The Hawks learned pretty quickly Friday night that Game 3 of their first-round playoff series with the Celtics would be different from the first two.
The opening sequence started out innocent — and familiar — enough, with Jonas Jerebko missing a 3-point try, Amir Johnson kicking out the rebound to Isaiah Thomas, and Thomas’s ensuing shot bouncing off the rim.
But as Thomas’s attempt made its way to the basket, the 6-foot-10-inch Jerebko glided with it. He started behind Thomas and ended in the right place at the right time: at the hoop with the ball floating there, asking to be dunked.
Jerebko, making his first start of the season, didn’t so much dunk the ball as he did bat it through the basket. The TD Garden crowd exploded. The Celtics were on their way to a big first quarter and — after a second-half scare — a 111-103 win.
“That’s what got them going,” the Hawks’ Paul Millsap said. “The dunk got them going, got the crowd into it early. It just made it tough on us.”
Added teammate Al Horford: “You don’t want to start the game like that. You just don’t. It’s one of those plays that you try to move on and move onto the next play. That’s what we did.”
Well, sort of.
Jerebko’s dunk was the start of an electrifying sequence that included a few Thomas makes, a harbinger of things to come.
The Hawks insisted they were ready to play Friday. Maybe, they suggested, the Celtics were just more ready — or more desperate — returning home down, 2-0, in the series.
The general sentiment of the Atlanta locker room: You can’t win them all. They had to forget it and be better for Game 4 Sunday.
“Their sense of urgency was more than ours,” Horford said. “That was the big difference.”
The Celtics’ fast start soon gave way to quite a bit of chippy play. At one point, Thomas seemed to slap Atlanta point guard Dennis Schroder (20 points) in the face/neck area. Cameras caught it, but the officials didn’t. Schroder expressed his frustration to the referees, who apologized at halftime for missing it, according to Schroder.
Hawks coach Mike Budenholzer said he expects the league to take a look at it.
“The league does a good job on all things like this, and they have high standards and all teams are aware of their emphasis during the playoffs,” Budenholzer said. “As far as an explanation, there wasn’t an explanation. There was a double technical and there was no review of the incident in the backcourt at the free throw line.”
Schroder was a little more straightforward.
“It was aggressive,” he said. “I was mad.”

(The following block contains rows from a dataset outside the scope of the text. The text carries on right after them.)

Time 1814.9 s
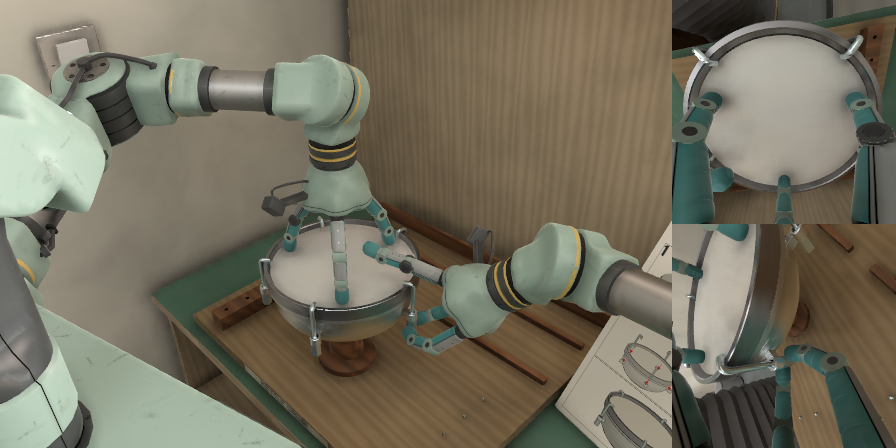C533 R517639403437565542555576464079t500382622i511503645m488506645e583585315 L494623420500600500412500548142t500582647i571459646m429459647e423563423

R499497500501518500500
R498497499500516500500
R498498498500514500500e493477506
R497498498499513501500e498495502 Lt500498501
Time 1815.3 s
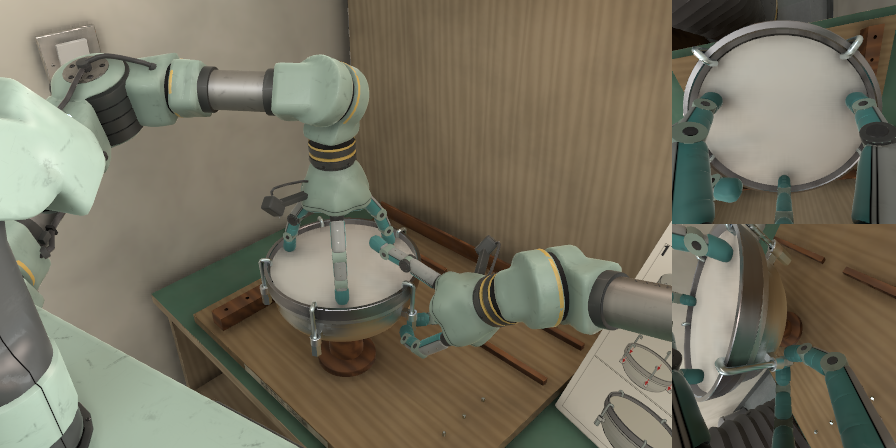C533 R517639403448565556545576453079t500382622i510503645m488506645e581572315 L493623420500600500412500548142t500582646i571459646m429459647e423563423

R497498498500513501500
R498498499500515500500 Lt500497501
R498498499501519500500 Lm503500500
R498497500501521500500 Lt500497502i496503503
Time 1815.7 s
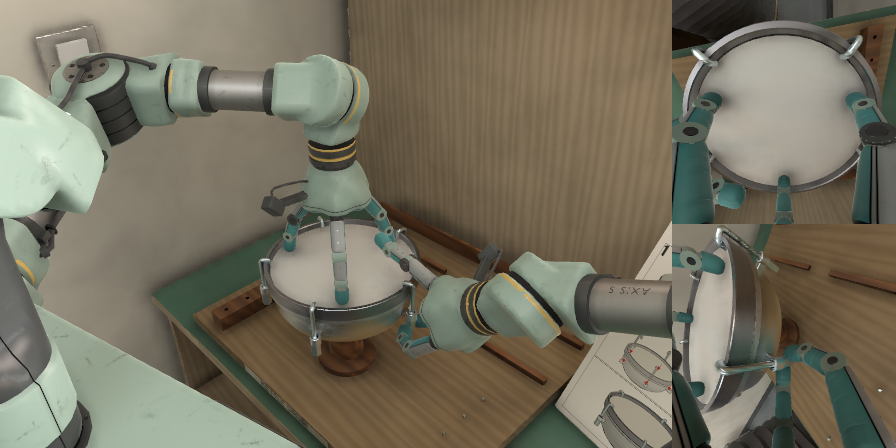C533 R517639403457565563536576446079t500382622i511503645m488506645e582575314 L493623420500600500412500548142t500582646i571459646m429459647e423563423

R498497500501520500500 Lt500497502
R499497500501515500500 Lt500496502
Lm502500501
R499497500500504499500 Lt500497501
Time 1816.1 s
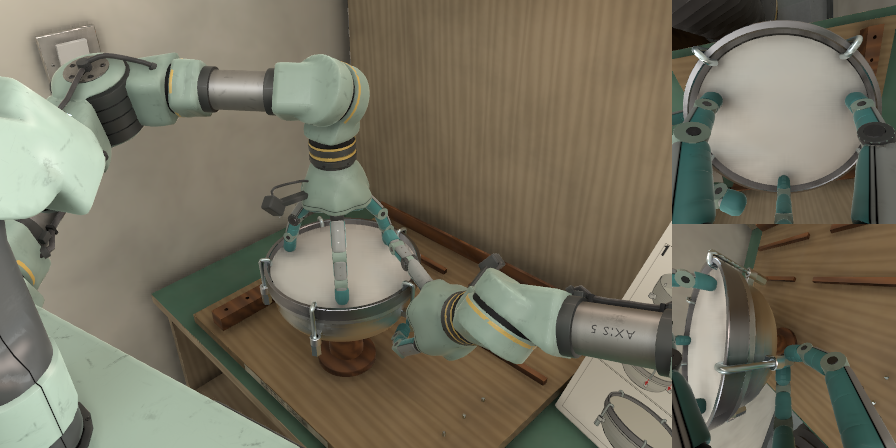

Thomas’s offensive output might’ve made Schroder a little mad, too — a game-high 42 points on 12-for-24 shooting and 13 of 15 free throws. That’s a significant difference from Thomas’s 33.3 percent shooting (12 for 36) from the field in the first two games.
Budenholzer was less than pleased that Thomas was able to get to the line as often as he did.
“He earned them,” Budenholzer said. “That [many free throws is] a problem right there. We’ve got to do a better job of keeping him off the free throw line, maybe be more disciplined on pump fakes.”
Budenholzer wasn’t too upset overall, though.
“Our players’ response I think could be better, but at the same time we were focused, we were ready,” Budenholzer said. “They threw a heck of a blow coming out in the first quarter. Some nights, you’re just on the wrong side of that.
“Could we be better? Yes. But I’m not overly critical of how we responded or how we came out or how we met expectations on the road. We need to be better.”